The surgeon makes a small incision (cut) next to the joint – just a few millimetres long. The arthroscope is pushed through the incision into the joint. An arthroscope used for the knee joint is about the width of a pencil. A thinner one is used for smaller joints such as the wrist and ankle. One or more separate incisions are made to push a thin examining probe into the joint, or fine instruments which are used for surgery, or fluid to make viewing easier and to flush out the joint.
The arthroscope transmits pictures through a camera attachment on to a TV monitor.

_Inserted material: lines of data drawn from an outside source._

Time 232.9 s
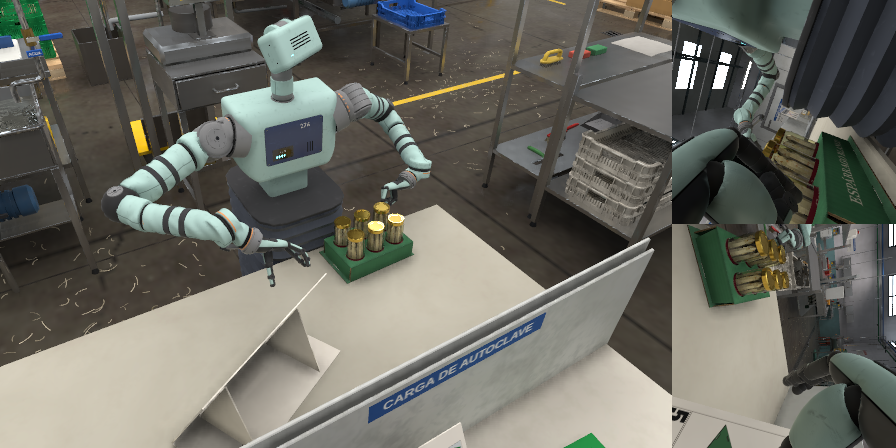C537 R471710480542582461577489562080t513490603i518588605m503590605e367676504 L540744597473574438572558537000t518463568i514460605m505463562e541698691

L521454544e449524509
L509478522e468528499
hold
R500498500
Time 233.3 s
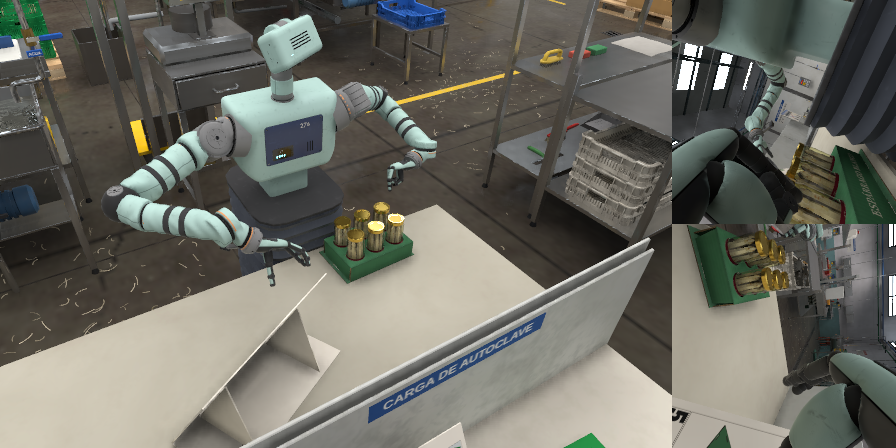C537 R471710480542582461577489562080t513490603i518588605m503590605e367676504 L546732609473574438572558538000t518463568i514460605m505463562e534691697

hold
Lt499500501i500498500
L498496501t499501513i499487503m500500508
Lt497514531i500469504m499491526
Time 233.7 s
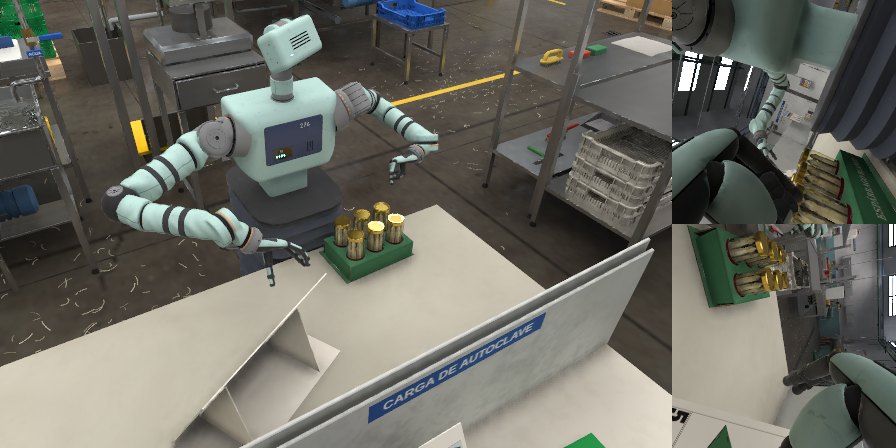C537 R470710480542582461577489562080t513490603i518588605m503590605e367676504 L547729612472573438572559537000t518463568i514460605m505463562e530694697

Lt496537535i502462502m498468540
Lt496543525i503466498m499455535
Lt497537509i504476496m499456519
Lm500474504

By looking at the monitor, the surgeon can see inside the joint, including the ends of the probe or operating instruments. So, for much of the time, the surgeon is watching the TV monitor to guide him or her as he or she manipulates the instruments within the joint.
When the procedure is finished, the arthroscope and other instruments are removed. The incisions may need a stitch or two, but stitches are often not needed as the incisions are so small. A sterile dressing is put over the incisions. An ice pack may be applied for a while to minimise any swelling. Depending on what was done and the problem you have, a knee joint may then be covered with a large bandage or other knee support.

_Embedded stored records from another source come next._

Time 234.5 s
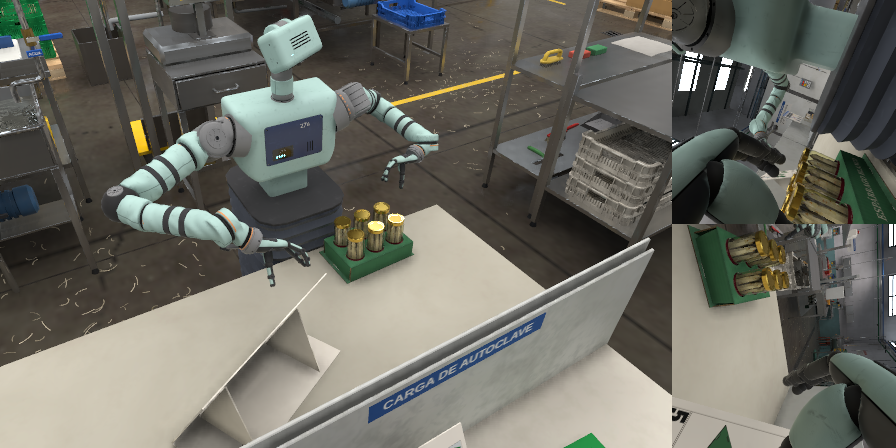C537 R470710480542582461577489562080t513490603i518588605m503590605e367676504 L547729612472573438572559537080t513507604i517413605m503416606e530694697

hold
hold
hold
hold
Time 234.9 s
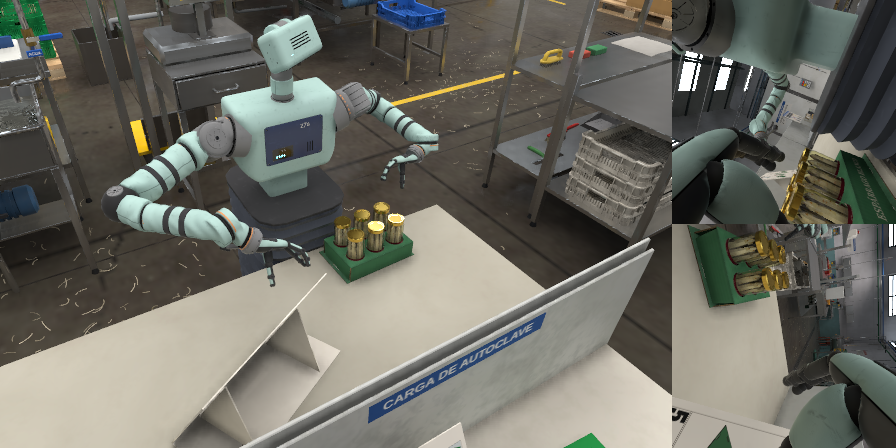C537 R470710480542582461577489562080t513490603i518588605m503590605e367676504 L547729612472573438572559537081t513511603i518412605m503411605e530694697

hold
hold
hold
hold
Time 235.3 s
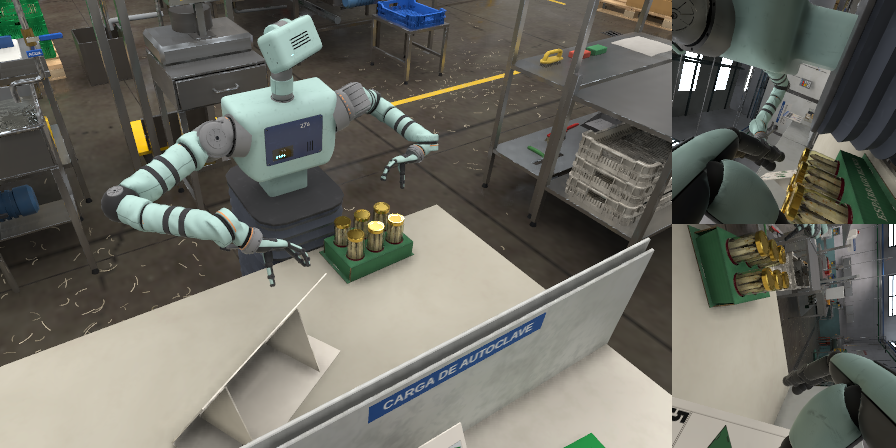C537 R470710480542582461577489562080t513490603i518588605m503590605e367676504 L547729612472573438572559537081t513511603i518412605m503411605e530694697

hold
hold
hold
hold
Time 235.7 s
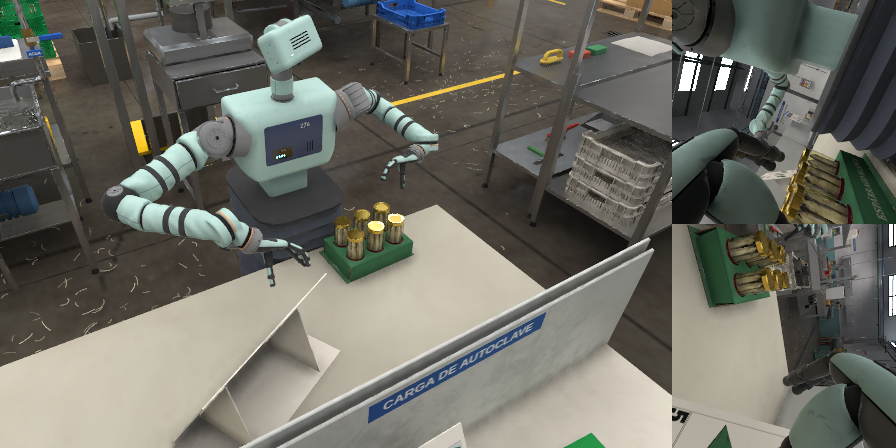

Many people can go home shortly after the procedure. The type of problems differ. Therefore, instructions for follow-up and what you should and should not do will be given to you by a doctor or nurse. (For example, if you should have physiotherapy, or if you should rest, or if you should exercise, etc.)
Are there any possible complications?
In most cases the procedure is done without any problems. Complications are generally rare but can include:
- Accidental damage to structures inside or near to the joint.
- Excessive bleeding inside the joint which can cause a lot of swelling and pain.
- Infection within the joint – this can be serious.
- As with any operation, there is a risk of allergy to local anaesthetics, or complications of anaesthesia if a general anaesthetic is used.
After arthroscopy or arthroscopic surgery, see a doctor urgently if you:
- Have pain or swelling in the joint which gets worse. In particular, if the joint is also hot, tender and red. (This may indicate bleeding or infection in the joint.)
- Develop a high temperature.
- See fluid, pus or blood coming from the site of the incision.
- Develop numbness or tingling near to the joint (which may indicate nerve damage).